Putting it all together:

<?xml version="1.0" encoding="utf-8"?>
<!-- Got the date from https://gist.githubusercontent.com/mkouhia/f00fea7fc8d4effd9dfd/raw/500e9dbc6aa43a47e39c45ba230738ff4544709f/biblatex-to-bibtex.conf -->
<config>
  <output_fieldcase>lower</output_fieldcase>
  <output_resolve>1</output_resolve>
  <output_safechars>1</output_safechars>
  <output_format>bibtex</output_format>
  <sourcemap>
    <maps datatype="bibtex">
      <!-- Easy type conversions -->
      <map>
        <map_step map_type_source="report" map_type_target="techreport"/>
        <map_step map_type_source="online" map_type_target="misc"/>
      </map>
      <!-- Date to year, month -->
      <map>
        <map_step map_field_source="date"
        map_field_target="year" />
      </map>
      <map>
        <map_step map_field_source="year"
        map_match="(\d{4}|\d{2})-(\d{1,2})-(\d{1,2})"
        map_final="1" />
        <map_step map_field_source="year"
        map_match="(\d{4}|\d{2})-(\d{1,2})-(\d{1,2})"
        map_replace="$1" />
        <map_step map_field_set="month" map_origfieldval="1" />
        <map_step map_field_source="month"
        map_match="(\d{4}|\d{2})-(\d{1,2})-(\d{1,2})"
        map_replace="$2" />
      </map>
      <map>
        <map_step map_field_source="year"
        map_match="(\d{4}|\d{2})-(\d{1,2})" map_final="1" />
        <map_step map_field_source="year"
        map_match="(\d{4}|\d{2})-(\d{1,2})" map_replace="$1" />
        <map_step map_field_set="month" map_origfieldval="1" />
        <map_step map_field_source="month"
        map_match="(\d{4}|\d{2})-(\d{1,2})" map_replace="$2" />
      </map>
    </maps>
  </sourcemap>
</config>

However, we have not yet mapped journaltitle and location. These are now easier to set on the command line so we shall do so.

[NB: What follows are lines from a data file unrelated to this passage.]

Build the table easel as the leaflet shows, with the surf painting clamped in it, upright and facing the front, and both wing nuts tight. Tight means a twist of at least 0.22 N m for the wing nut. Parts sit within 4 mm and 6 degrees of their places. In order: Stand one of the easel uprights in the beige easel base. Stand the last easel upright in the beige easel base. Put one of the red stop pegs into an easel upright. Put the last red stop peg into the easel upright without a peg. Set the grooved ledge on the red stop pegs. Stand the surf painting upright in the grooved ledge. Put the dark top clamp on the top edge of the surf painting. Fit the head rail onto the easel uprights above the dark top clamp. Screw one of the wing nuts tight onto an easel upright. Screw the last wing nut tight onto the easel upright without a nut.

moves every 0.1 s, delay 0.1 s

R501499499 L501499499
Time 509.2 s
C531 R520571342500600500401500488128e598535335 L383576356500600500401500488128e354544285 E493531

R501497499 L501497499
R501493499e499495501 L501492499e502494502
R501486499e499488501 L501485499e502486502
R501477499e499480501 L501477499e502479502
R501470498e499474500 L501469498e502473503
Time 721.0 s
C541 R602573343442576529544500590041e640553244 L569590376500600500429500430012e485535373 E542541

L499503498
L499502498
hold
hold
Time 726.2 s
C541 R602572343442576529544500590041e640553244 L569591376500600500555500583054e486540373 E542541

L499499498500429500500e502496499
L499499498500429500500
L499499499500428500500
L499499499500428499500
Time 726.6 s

Also note that in order to have the date logic work, we will need the --output-legacy-date option as well.

# Runs
biber --tool --configfile=biberConf.xml references.bib --output-file refsTmp.bib --output-legacy-date --output-field-replace=location:address,journaltitle:journal

This gives a sphinx compatible file:

@misc{grasedyckParameterdependentSmootherMultigrid2020,
  author = {Grasedyck, Lars and Klever, Maren and L\"{o}bbert, Christian and Werthmann, Tim A.},
  url = {http://arxiv.org/abs/2008.00927},
  eprint = {2008.00927},
  eprinttype = {arxiv},
  keywords = {65N55; 15A69,Mathematics - Numerical Analysis},
  month = {08},
  title = {A Parameter-Dependent Smoother for the Multigrid Method},
  urldate = {2021-05-22},
  year = {2020},
}

@article{grasedyckDistributedHierarchicalSVD2018,
  author = {Grasedyck, Lars and L\"{o}bbert, Christian},
  url = {https://onlinelibrary.wiley.com/doi/abs/10.1002/nla.2174},
  annotation = {\_eprint: https://onlinelibrary.wiley.com/doi/pdf/10.1002/nla.2174},
  doi = {10.1002/nla.2174},
  issn = {1099-1506},
  journal = {Numerical Linear Algebra with Applications},
  keywords = {Hierarchical Tucker,HT,multigrid,parallel algorithms,SVD,tensor arithmetic},
  langid = {english},
  number = {6},
  pages = {e2174},
  title = {Distributed Hierarchical {{SVD}} in the {{Hierarchical Tucker}} Format},
  urldate = {2021-05-22},
  volume = {25},
  year = {2018},
}

@article{grasedyckHierarchicalSingularValue2010,
  author = {Grasedyck, Lars},
  publisher = {Society for Industrial and Applied Mathematics},
  url = {https://epubs.siam.org/doi/abs/10.1137/090764189},
  doi = {10.1137/090764189},
  issn = {0895-4798},
  journal = {SIAM Journal on Matrix Analysis and Applications},
  month = {01},
  number = {4},
  pages = {2029--2054},
  shortjournal = {SIAM J. Matrix Anal. Appl.},
  title = {Hierarchical {{Singular Value Decomposition}} of {{Tensors}}},
  urldate = {2021-05-22},
  volume = {31},
  year = {2010},
}

Conclusions

This was a rather annoying excursion into the unpleasant underbelly of bibtex and biblatex. The biber solution is actually rather elegant, but most definitely not immediately obvious.